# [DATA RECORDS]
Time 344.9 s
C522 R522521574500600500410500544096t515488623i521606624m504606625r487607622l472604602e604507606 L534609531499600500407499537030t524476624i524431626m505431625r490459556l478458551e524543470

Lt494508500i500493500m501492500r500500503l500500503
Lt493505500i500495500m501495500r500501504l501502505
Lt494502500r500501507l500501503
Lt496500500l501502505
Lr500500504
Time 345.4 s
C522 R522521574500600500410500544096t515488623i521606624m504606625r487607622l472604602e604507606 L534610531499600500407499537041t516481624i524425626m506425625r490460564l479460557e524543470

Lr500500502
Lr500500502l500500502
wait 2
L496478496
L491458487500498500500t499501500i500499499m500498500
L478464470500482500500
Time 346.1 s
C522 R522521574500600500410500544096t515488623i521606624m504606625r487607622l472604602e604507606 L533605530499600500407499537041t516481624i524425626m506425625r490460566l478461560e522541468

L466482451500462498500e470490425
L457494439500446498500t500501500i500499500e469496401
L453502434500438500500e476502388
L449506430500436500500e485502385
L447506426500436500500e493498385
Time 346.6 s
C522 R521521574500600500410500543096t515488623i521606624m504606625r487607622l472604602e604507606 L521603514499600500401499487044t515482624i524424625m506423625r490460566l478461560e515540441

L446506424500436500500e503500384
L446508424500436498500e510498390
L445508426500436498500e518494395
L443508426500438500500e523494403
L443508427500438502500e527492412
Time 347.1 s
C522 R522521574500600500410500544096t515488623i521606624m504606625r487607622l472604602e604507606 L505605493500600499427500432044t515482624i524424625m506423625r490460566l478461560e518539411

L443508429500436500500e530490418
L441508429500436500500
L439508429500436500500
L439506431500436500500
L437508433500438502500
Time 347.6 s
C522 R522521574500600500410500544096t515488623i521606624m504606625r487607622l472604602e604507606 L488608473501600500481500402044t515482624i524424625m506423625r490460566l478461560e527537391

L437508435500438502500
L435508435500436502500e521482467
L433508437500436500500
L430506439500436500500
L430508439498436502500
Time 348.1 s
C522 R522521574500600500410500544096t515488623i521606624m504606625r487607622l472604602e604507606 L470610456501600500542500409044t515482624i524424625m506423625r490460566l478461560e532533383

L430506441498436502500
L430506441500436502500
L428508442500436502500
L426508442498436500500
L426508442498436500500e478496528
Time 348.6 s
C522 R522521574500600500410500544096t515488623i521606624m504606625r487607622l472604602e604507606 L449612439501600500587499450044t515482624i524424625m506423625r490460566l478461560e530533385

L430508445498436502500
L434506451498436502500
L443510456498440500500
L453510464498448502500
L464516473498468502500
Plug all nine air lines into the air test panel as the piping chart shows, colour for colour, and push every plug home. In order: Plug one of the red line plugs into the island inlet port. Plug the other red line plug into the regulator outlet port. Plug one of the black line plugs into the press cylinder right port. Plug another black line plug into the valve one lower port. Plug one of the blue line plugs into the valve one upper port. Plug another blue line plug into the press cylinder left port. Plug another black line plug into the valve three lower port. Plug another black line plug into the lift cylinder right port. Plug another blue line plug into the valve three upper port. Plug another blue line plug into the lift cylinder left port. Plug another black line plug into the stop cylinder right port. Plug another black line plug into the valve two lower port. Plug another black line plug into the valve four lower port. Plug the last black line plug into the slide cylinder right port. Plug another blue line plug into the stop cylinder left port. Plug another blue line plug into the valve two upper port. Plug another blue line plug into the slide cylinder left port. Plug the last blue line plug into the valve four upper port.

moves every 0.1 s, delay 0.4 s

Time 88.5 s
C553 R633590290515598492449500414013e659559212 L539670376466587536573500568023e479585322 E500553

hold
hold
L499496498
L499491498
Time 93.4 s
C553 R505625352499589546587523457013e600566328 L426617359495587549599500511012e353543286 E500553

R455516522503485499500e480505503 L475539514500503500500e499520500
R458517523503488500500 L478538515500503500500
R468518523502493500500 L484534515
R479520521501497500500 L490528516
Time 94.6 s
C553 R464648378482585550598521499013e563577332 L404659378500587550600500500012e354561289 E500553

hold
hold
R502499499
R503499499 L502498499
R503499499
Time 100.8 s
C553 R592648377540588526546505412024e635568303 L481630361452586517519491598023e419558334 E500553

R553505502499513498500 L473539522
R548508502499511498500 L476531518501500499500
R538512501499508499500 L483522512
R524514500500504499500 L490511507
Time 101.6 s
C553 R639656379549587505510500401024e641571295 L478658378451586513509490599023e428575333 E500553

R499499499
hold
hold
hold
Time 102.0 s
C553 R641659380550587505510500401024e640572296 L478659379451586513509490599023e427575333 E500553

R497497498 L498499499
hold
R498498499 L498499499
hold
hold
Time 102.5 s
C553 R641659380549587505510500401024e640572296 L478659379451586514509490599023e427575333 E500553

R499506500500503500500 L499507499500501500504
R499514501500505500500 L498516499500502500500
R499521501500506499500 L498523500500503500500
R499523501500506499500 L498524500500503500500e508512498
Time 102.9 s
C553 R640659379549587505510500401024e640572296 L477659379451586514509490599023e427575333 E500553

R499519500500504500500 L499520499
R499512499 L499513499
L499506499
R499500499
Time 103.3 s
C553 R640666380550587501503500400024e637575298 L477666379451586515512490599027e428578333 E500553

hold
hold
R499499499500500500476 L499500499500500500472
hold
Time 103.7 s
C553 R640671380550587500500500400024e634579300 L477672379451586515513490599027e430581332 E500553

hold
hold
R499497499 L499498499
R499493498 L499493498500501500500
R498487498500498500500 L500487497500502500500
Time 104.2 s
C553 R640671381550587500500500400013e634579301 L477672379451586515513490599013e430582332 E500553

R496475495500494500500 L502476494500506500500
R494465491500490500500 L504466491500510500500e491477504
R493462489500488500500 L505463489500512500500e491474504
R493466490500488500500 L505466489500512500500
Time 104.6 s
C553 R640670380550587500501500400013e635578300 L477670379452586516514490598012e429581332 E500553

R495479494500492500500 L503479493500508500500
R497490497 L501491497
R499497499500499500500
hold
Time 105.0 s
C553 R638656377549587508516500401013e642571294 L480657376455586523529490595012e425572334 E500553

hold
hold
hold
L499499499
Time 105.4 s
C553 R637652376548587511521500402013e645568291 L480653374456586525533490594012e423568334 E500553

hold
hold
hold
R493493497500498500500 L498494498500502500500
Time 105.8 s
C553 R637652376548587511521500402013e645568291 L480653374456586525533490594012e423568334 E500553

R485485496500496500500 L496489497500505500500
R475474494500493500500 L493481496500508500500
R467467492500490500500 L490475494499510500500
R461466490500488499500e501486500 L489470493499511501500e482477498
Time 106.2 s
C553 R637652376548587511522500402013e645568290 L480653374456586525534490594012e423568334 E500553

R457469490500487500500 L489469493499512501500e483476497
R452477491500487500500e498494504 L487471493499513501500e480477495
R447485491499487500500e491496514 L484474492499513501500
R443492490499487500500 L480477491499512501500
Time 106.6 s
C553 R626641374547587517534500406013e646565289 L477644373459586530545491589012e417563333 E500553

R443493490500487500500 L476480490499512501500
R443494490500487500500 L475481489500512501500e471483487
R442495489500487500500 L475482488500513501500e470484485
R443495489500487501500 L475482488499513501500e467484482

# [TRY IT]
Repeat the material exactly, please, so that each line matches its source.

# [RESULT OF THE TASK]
Time 344.9 s
C522 R522521574500600500410500544096t515488623i521606624m504606625r487607622l472604602e604507606 L534609531499600500407499537030t524476624i524431626m505431625r490459556l478458551e524543470

Lt494508500i500493500m501492500r500500503l500500503
Lt493505500i500495500m501495500r500501504l501502505
Lt494502500r500501507l500501503
Lt496500500l501502505
Lr500500504
Time 345.4 s
C522 R522521574500600500410500544096t515488623i521606624m504606625r487607622l472604602e604507606 L534610531499600500407499537041t516481624i524425626m506425625r490460564l479460557e524543470

Lr500500502
Lr500500502l500500502
wait 2
L496478496
L491458487500498500500t499501500i500499499m500498500
L478464470500482500500
Time 346.1 s
C522 R522521574500600500410500544096t515488623i521606624m504606625r487607622l472604602e604507606 L533605530499600500407499537041t516481624i524425626m506425625r490460566l478461560e522541468

L466482451500462498500e470490425
L457494439500446498500t500501500i500499500e469496401
L453502434500438500500e476502388
L449506430500436500500e485502385
L447506426500436500500e493498385
Time 346.6 s
C522 R521521574500600500410500543096t515488623i521606624m504606625r487607622l472604602e604507606 L521603514499600500401499487044t515482624i524424625m506423625r490460566l478461560e515540441

L446506424500436500500e503500384
L446508424500436498500e510498390
L445508426500436498500e518494395
L443508426500438500500e523494403
L443508427500438502500e527492412
Time 347.1 s
C522 R522521574500600500410500544096t515488623i521606624m504606625r487607622l472604602e604507606 L505605493500600499427500432044t515482624i524424625m506423625r490460566l478461560e518539411

L443508429500436500500e530490418
L441508429500436500500
L439508429500436500500
L439506431500436500500
L437508433500438502500
Time 347.6 s
C522 R522521574500600500410500544096t515488623i521606624m504606625r487607622l472604602e604507606 L488608473501600500481500402044t515482624i524424625m506423625r490460566l478461560e527537391

L437508435500438502500
L435508435500436502500e521482467
L433508437500436500500
L430506439500436500500
L430508439498436502500
Time 348.1 s
C522 R522521574500600500410500544096t515488623i521606624m504606625r487607622l472604602e604507606 L470610456501600500542500409044t515482624i524424625m506423625r490460566l478461560e532533383

L430506441498436502500
L430506441500436502500
L428508442500436502500
L426508442498436500500
L426508442498436500500e478496528
Time 348.6 s
C522 R522521574500600500410500544096t515488623i521606624m504606625r487607622l472604602e604507606 L449612439501600500587499450044t515482624i524424625m506423625r490460566l478461560e530533385

L430508445498436502500
L434506451498436502500
L443510456498440500500
L453510464498448502500
L464516473498468502500
Plug all nine air lines into the air test panel as the piping chart shows, colour for colour, and push every plug home. In order: Plug one of the red line plugs into the island inlet port. Plug the other red line plug into the regulator outlet port. Plug one of the black line plugs into the press cylinder right port. Plug another black line plug into the valve one lower port. Plug one of the blue line plugs into the valve one upper port. Plug another blue line plug into the press cylinder left port. Plug another black line plug into the valve three lower port. Plug another black line plug into the lift cylinder right port. Plug another blue line plug into the valve three upper port. Plug another blue line plug into the lift cylinder left port. Plug another black line plug into the stop cylinder right port. Plug another black line plug into the valve two lower port. Plug another black line plug into the valve four lower port. Plug the last black line plug into the slide cylinder right port. Plug another blue line plug into the stop cylinder left port. Plug another blue line plug into the valve two upper port. Plug another blue line plug into the slide cylinder left port. Plug the last blue line plug into the valve four upper port.

moves every 0.1 s, delay 0.4 s

Time 88.5 s
C553 R633590290515598492449500414013e659559212 L539670376466587536573500568023e479585322 E500553

hold
hold
L499496498
L499491498
Time 93.4 s
C553 R505625352499589546587523457013e600566328 L426617359495587549599500511012e353543286 E500553

R455516522503485499500e480505503 L475539514500503500500e499520500
R458517523503488500500 L478538515500503500500
R468518523502493500500 L484534515
R479520521501497500500 L490528516
Time 94.6 s
C553 R464648378482585550598521499013e563577332 L404659378500587550600500500012e354561289 E500553

hold
hold
R502499499
R503499499 L502498499
R503499499
Time 100.8 s
C553 R592648377540588526546505412024e635568303 L481630361452586517519491598023e419558334 E500553

R553505502499513498500 L473539522
R548508502499511498500 L476531518501500499500
R538512501499508499500 L483522512
R524514500500504499500 L490511507
Time 101.6 s
C553 R639656379549587505510500401024e641571295 L478658378451586513509490599023e428575333 E500553

R499499499
hold
hold
hold
Time 102.0 s
C553 R641659380550587505510500401024e640572296 L478659379451586513509490599023e427575333 E500553

R497497498 L498499499
hold
R498498499 L498499499
hold
hold
Time 102.5 s
C553 R641659380549587505510500401024e640572296 L478659379451586514509490599023e427575333 E500553

R499506500500503500500 L499507499500501500504
R499514501500505500500 L498516499500502500500
R499521501500506499500 L498523500500503500500
R499523501500506499500 L498524500500503500500e508512498
Time 102.9 s
C553 R640659379549587505510500401024e640572296 L477659379451586514509490599023e427575333 E500553

R499519500500504500500 L499520499
R499512499 L499513499
L499506499
R499500499
Time 103.3 s
C553 R640666380550587501503500400024e637575298 L477666379451586515512490599027e428578333 E500553

hold
hold
R499499499500500500476 L499500499500500500472
hold
Time 103.7 s
C553 R640671380550587500500500400024e634579300 L477672379451586515513490599027e430581332 E500553

hold
hold
R499497499 L499498499
R499493498 L499493498500501500500
R498487498500498500500 L500487497500502500500
Time 104.2 s
C553 R640671381550587500500500400013e634579301 L477672379451586515513490599013e430582332 E500553

R496475495500494500500 L502476494500506500500
R494465491500490500500 L504466491500510500500e491477504
R493462489500488500500 L505463489500512500500e491474504
R493466490500488500500 L505466489500512500500
Time 104.6 s
C553 R640670380550587500501500400013e635578300 L477670379452586516514490598012e429581332 E500553

R495479494500492500500 L503479493500508500500
R497490497 L501491497
R499497499500499500500
hold
Time 105.0 s
C553 R638656377549587508516500401013e642571294 L480657376455586523529490595012e425572334 E500553

hold
hold
hold
L499499499
Time 105.4 s
C553 R637652376548587511521500402013e645568291 L480653374456586525533490594012e423568334 E500553

hold
hold
hold
R493493497500498500500 L498494498500502500500
Time 105.8 s
C553 R637652376548587511521500402013e645568291 L480653374456586525533490594012e423568334 E500553

R485485496500496500500 L496489497500505500500
R475474494500493500500 L493481496500508500500
R467467492500490500500 L490475494499510500500
R461466490500488499500e501486500 L489470493499511501500e482477498
Time 106.2 s
C553 R637652376548587511522500402013e645568290 L480653374456586525534490594012e423568334 E500553

R457469490500487500500 L489469493499512501500e483476497
R452477491500487500500e498494504 L487471493499513501500e480477495
R447485491499487500500e491496514 L484474492499513501500
R443492490499487500500 L480477491499512501500
Time 106.6 s
C553 R626641374547587517534500406013e646565289 L477644373459586530545491589012e417563333 E500553

R443493490500487500500 L476480490499512501500
R443494490500487500500 L475481489500512501500e471483487
R442495489500487500500 L475482488500513501500e470484485
R443495489500487501500 L475482488499513501500e467484482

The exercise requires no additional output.